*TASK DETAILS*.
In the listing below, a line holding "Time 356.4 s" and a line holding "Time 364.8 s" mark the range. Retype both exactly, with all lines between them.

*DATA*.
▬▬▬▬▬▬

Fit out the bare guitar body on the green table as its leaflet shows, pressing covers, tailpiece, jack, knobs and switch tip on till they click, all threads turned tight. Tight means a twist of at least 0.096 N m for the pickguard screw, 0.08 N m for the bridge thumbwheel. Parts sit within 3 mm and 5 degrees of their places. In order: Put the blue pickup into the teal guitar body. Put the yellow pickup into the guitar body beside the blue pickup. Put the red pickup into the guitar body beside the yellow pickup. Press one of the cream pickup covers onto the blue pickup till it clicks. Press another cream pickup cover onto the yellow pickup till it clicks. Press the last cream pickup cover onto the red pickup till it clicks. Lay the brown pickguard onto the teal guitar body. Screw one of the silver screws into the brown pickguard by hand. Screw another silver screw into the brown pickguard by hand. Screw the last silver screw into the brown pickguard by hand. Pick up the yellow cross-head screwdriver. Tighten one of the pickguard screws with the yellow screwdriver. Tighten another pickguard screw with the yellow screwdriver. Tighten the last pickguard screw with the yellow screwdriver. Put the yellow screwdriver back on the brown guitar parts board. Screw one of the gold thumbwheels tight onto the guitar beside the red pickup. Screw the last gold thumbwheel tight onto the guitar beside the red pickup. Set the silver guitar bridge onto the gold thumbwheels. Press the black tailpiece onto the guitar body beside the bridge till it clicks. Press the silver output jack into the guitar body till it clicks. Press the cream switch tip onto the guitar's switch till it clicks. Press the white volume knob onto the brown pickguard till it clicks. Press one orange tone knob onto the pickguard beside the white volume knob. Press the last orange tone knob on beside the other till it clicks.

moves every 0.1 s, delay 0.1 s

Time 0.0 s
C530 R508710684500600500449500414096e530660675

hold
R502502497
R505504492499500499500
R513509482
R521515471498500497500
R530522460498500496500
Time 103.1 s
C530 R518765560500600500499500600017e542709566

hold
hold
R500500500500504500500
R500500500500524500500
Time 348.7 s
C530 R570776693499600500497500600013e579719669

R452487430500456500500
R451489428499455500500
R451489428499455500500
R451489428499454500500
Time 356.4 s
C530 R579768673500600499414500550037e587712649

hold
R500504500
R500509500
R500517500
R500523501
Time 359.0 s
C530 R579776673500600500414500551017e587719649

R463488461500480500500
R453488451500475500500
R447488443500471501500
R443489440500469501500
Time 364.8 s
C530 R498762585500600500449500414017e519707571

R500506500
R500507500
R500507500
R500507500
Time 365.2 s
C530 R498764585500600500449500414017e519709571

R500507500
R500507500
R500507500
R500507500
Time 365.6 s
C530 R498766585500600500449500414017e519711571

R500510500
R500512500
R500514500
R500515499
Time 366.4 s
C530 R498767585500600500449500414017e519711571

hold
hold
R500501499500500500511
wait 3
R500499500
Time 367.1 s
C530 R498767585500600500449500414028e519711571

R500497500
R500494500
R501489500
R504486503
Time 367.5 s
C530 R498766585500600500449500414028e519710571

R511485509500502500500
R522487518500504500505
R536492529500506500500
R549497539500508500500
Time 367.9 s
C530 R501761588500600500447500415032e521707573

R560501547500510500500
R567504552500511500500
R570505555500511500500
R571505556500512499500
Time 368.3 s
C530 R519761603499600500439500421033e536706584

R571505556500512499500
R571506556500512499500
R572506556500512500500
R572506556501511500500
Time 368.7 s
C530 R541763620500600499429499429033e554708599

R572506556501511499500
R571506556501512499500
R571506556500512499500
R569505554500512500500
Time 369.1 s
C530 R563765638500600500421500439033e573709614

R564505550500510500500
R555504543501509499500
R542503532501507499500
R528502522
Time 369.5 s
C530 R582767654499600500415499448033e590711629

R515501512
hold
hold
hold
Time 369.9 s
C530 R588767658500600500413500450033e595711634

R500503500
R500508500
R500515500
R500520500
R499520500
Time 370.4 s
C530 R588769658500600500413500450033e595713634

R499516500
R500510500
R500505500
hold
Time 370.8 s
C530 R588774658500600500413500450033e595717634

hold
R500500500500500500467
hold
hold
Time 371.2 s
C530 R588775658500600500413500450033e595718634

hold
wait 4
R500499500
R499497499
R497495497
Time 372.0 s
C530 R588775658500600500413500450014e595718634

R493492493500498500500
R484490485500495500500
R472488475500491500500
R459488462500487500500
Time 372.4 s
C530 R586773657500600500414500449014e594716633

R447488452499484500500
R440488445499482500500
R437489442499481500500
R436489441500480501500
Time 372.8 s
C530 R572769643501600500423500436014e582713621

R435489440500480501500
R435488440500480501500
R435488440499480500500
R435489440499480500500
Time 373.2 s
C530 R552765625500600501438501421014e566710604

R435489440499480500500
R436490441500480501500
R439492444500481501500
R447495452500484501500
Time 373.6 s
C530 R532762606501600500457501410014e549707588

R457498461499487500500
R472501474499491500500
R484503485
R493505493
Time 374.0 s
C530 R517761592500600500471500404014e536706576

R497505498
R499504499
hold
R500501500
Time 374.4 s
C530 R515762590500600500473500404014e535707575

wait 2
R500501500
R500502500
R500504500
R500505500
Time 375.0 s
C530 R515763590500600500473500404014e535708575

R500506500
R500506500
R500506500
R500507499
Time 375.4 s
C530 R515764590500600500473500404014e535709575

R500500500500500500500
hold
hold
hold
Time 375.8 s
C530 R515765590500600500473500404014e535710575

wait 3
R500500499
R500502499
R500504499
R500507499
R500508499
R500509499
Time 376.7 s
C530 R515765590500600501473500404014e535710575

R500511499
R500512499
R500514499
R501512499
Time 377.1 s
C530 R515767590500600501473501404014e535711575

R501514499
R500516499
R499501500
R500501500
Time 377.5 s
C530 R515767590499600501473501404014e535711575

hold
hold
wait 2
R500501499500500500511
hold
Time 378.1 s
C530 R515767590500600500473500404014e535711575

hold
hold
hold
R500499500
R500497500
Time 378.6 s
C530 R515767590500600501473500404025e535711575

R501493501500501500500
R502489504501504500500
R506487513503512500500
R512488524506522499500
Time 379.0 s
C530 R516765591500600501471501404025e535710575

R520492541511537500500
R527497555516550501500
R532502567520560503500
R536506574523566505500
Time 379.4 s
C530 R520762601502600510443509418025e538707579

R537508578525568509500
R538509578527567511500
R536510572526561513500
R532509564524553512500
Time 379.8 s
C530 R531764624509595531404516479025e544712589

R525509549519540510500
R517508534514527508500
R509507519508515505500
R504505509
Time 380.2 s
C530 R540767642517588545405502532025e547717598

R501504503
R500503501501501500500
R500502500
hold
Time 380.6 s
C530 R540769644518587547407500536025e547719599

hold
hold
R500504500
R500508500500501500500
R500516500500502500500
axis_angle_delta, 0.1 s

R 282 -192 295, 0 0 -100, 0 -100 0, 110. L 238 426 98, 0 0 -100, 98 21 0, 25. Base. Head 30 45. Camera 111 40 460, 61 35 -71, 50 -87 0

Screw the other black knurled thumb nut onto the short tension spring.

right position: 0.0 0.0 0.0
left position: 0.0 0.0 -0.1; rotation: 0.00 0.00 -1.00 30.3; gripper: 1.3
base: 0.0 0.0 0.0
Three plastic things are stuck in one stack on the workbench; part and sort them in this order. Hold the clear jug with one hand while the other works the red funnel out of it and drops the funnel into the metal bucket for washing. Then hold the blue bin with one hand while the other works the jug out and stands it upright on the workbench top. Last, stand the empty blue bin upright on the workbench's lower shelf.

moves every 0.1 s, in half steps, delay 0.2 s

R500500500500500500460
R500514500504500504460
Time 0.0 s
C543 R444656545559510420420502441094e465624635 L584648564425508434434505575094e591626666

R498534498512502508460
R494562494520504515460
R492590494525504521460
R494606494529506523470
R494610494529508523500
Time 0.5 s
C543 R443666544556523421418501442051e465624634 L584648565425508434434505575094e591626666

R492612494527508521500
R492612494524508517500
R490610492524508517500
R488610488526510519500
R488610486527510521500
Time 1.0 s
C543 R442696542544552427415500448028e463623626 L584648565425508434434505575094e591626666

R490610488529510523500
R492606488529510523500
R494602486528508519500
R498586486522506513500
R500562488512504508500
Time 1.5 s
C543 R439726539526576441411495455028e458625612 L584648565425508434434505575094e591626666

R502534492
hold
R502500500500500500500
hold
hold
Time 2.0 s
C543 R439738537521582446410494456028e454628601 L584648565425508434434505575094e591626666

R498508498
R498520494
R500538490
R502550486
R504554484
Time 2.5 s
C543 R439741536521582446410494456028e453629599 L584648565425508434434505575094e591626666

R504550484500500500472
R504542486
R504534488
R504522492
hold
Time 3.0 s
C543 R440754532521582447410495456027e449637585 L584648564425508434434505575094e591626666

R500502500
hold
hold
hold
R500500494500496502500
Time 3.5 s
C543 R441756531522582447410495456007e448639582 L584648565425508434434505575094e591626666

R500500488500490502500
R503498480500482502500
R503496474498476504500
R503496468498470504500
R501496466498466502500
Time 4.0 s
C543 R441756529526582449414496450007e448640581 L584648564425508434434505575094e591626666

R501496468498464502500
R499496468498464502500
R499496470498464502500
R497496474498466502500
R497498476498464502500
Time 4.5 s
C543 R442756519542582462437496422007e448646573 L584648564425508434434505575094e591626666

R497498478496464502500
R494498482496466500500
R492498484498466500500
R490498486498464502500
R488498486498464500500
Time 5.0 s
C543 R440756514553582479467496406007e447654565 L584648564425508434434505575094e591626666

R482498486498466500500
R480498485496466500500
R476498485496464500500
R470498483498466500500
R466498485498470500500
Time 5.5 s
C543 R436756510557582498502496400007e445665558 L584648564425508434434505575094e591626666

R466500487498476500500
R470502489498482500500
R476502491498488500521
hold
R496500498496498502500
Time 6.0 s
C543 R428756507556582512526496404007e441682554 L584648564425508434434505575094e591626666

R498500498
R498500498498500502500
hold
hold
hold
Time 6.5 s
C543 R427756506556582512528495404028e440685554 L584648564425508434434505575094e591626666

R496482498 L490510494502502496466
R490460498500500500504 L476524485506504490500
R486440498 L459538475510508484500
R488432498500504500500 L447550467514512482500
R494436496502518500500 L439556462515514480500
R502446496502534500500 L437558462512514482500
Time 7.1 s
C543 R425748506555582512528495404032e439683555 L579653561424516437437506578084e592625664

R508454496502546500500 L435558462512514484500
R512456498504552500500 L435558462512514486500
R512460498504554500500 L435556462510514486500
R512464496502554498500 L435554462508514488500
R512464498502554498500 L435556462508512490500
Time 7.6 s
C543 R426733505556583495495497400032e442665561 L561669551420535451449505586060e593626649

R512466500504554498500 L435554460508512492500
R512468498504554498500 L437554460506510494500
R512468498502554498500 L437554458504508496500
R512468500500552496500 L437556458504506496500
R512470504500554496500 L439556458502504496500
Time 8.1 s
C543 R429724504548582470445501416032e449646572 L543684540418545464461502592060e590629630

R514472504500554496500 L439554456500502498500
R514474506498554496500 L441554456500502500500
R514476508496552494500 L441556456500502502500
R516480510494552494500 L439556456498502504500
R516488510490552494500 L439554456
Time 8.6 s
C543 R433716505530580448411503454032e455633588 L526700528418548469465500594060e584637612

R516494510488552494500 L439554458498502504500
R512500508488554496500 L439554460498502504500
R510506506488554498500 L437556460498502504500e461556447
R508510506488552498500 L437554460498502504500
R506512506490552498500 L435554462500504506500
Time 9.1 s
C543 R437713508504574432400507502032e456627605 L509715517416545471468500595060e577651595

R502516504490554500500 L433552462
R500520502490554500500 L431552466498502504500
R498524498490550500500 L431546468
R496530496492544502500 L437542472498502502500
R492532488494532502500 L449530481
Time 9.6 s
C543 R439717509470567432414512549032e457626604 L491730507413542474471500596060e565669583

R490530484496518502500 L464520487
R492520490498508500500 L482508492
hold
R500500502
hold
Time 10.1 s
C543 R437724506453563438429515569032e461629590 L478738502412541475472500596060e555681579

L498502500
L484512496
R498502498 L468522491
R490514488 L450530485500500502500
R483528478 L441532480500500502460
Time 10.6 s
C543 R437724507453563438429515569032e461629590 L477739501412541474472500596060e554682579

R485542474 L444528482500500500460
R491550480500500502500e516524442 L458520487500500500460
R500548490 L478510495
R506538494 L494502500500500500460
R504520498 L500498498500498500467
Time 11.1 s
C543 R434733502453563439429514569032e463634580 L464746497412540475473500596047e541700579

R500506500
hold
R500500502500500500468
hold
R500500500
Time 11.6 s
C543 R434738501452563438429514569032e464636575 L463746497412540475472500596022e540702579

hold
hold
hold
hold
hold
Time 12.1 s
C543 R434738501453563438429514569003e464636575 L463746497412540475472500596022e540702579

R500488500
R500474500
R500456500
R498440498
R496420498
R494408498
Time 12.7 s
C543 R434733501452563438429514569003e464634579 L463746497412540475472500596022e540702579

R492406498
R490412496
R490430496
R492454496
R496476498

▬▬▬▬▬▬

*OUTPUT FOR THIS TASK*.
Time 356.4 s
C530 R579768673500600499414500550037e587712649

hold
R500504500
R500509500
R500517500
R500523501
Time 359.0 s
C530 R579776673500600500414500551017e587719649

R463488461500480500500
R453488451500475500500
R447488443500471501500
R443489440500469501500
Time 364.8 s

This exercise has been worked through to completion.